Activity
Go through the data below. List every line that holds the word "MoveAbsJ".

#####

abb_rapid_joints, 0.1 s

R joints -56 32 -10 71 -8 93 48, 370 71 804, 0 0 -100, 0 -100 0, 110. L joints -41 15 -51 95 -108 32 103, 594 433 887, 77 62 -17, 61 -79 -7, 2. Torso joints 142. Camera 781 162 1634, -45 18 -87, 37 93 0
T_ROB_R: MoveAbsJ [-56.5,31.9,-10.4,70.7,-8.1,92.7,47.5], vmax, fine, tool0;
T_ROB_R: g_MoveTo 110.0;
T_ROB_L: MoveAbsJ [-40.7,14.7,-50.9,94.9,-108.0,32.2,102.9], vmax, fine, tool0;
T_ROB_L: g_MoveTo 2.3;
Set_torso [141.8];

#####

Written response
T_ROB_R: MoveAbsJ [-56.5,31.9,-10.4,70.7,-8.1,92.7,47.5], vmax, fine, tool0;
T_ROB_L: MoveAbsJ [-40.7,14.7,-50.9,94.9,-108.0,32.2,102.9], vmax, fine, tool0;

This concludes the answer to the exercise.